Researchers at Princeton University and Yale University conducted in-depth research on the "chain of thinking (CoT)" reasoning ability of large language models (LLM) and released relevant reports. The study took cracking the shift password as a test task and selected three LLMs GPT-4, Claude3 and Llama3.1 for analysis, aiming to reveal the mechanism behind CoT inference. Research has found that LLM's CoT reasoning is not a simple symbolic logical reasoning, but a result of the complex interaction of multiple factors, which provides a new perspective for us to understand LLM's reasoning ability.
Researchers at Princeton and Yale University recently released a report on the reasoning ability of “Linking Chain (CoT)” in the Big Language Model (LLM), revealing the mystery of CoT reasoning: It is not symbolic reasoning based solely on logical rules, but It combines memory, probability and noise reasoning.
The researchers used cracking the shift password as a test task to analyze the performance of the three LLMs, GPT-4, Claude3 and Llama3.1. Shift passwords are a simple encoding method, and each letter is replaced by letters that move forward in the alphabet with fixed digits.

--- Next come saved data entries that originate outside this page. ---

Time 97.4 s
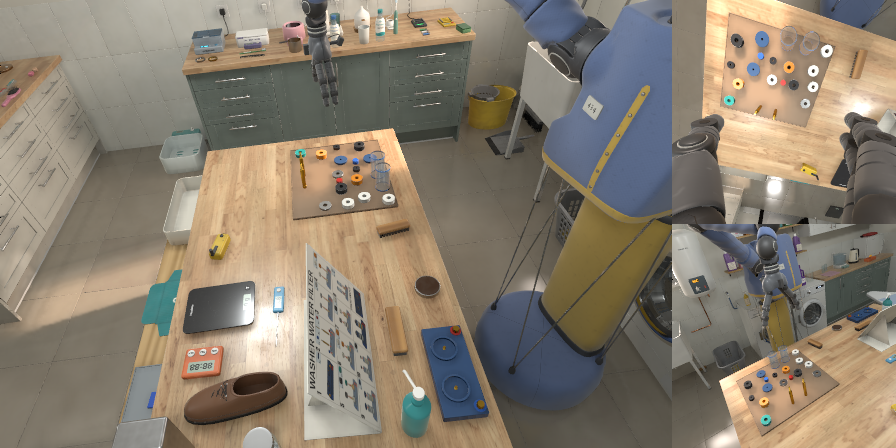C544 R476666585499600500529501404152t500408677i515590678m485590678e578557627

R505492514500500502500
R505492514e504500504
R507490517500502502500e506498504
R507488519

For example, move the alphabet forward by 3 digits and "CAT" becomes "FDW".
The research results show that the three key factors affecting the effectiveness of CoT inference are:
Probability: LLM tends to generate outputs with higher probability, even if the inference step points to answers with lower probability. For example, if the reasoning step points to "STAZ", but "STAY" is the more common word, LLM may "correct itself" and output "STAY".
Memory: LLM remembers a large amount of text data during pre-training, which affects the accuracy of its CoT inference. For example, rot-13 is the most common shift password, and LLM has a significantly higher accuracy on rot-13 than other types of shift passwords.
Noise reasoning: The reasoning process of LLM is not completely accurate, but there is a certain degree of noise. As the displacement of the shift password increases, the intermediate steps required for decoding also increase, and the impact of noise inference becomes more obvious, resulting in a decrease in the accuracy of the LLM.
The researchers also found that LLM's CoT reasoning relies on self-conditioning, i.e. LLM needs to explicitly generate text as the context for subsequent reasoning steps. If the LLM is instructed to "think silently" without outputting any text, its reasoning ability will be greatly reduced. In addition, the effectiveness of the demonstration step has little impact on CoT inference. Even if there are errors in the demonstration step, the CoT inference effect of LLM can still remain stable.
This study shows that LLM's CoT reasoning is not perfect symbolic reasoning, but combines multiple factors such as memory, probability and noise reasoning. LLM not only shows the characteristics of a memory master in the process of CoT reasoning, but also shows the style of a probability master. This research helps us to have a deeper understanding of LLM's reasoning capabilities and provide valuable insights for the future development of more powerful AI systems.
Paper address: https://arxiv.org/pdf/2407.01687
In summary, this study is of great significance to understanding the reasoning mechanism of large language models, and its findings provide valuable reference for improving the reasoning capabilities of LLM in the future and developing more powerful AI systems. The study emphasizes the impact of factors such as probability, memory and noise on LLM reasoning, providing new directions for researchers in the field of AI.